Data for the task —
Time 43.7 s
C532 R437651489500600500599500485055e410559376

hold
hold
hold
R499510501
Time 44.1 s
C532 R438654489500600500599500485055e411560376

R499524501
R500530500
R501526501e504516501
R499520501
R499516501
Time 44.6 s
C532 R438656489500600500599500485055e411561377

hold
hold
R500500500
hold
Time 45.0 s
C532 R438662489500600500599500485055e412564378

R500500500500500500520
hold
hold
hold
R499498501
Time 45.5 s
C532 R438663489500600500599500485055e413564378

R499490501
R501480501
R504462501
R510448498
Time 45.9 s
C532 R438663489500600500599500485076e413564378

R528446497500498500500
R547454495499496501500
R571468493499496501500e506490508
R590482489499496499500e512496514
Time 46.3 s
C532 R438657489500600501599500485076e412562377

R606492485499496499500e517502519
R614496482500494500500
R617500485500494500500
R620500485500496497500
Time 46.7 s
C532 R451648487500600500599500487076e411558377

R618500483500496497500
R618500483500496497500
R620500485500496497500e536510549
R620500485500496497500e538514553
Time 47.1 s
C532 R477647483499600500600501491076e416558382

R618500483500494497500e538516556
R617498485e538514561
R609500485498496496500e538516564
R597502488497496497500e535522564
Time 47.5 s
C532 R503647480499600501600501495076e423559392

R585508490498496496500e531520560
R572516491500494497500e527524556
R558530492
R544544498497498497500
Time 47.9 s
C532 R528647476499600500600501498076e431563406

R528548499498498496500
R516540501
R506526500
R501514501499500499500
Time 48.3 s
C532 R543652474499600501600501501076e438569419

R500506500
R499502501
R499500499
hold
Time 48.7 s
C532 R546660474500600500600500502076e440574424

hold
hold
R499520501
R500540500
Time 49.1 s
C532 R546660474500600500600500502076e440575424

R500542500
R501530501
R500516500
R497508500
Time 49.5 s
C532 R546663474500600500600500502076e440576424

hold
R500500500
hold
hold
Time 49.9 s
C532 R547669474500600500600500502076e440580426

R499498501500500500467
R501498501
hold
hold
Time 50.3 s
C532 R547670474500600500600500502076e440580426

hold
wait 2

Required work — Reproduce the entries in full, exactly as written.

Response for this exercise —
Time 43.7 s
C532 R437651489500600500599500485055e410559376

hold
hold
hold
R499510501
Time 44.1 s
C532 R438654489500600500599500485055e411560376

R499524501
R500530500
R501526501e504516501
R499520501
R499516501
Time 44.6 s
C532 R438656489500600500599500485055e411561377

hold
hold
R500500500
hold
Time 45.0 s
C532 R438662489500600500599500485055e412564378

R500500500500500500520
hold
hold
hold
R499498501
Time 45.5 s
C532 R438663489500600500599500485055e413564378

R499490501
R501480501
R504462501
R510448498
Time 45.9 s
C532 R438663489500600500599500485076e413564378

R528446497500498500500
R547454495499496501500
R571468493499496501500e506490508
R590482489499496499500e512496514
Time 46.3 s
C532 R438657489500600501599500485076e412562377

R606492485499496499500e517502519
R614496482500494500500
R617500485500494500500
R620500485500496497500
Time 46.7 s
C532 R451648487500600500599500487076e411558377

R618500483500496497500
R618500483500496497500
R620500485500496497500e536510549
R620500485500496497500e538514553
Time 47.1 s
C532 R477647483499600500600501491076e416558382

R618500483500494497500e538516556
R617498485e538514561
R609500485498496496500e538516564
R597502488497496497500e535522564
Time 47.5 s
C532 R503647480499600501600501495076e423559392

R585508490498496496500e531520560
R572516491500494497500e527524556
R558530492
R544544498497498497500
Time 47.9 s
C532 R528647476499600500600501498076e431563406

R528548499498498496500
R516540501
R506526500
R501514501499500499500
Time 48.3 s
C532 R543652474499600501600501501076e438569419

R500506500
R499502501
R499500499
hold
Time 48.7 s
C532 R546660474500600500600500502076e440574424

hold
hold
R499520501
R500540500
Time 49.1 s
C532 R546660474500600500600500502076e440575424

R500542500
R501530501
R500516500
R497508500
Time 49.5 s
C532 R546663474500600500600500502076e440576424

hold
R500500500
hold
hold
Time 49.9 s
C532 R547669474500600500600500502076e440580426

R499498501500500500467
R501498501
hold
hold
Time 50.3 s
C532 R547670474500600500600500502076e440580426

hold
wait 2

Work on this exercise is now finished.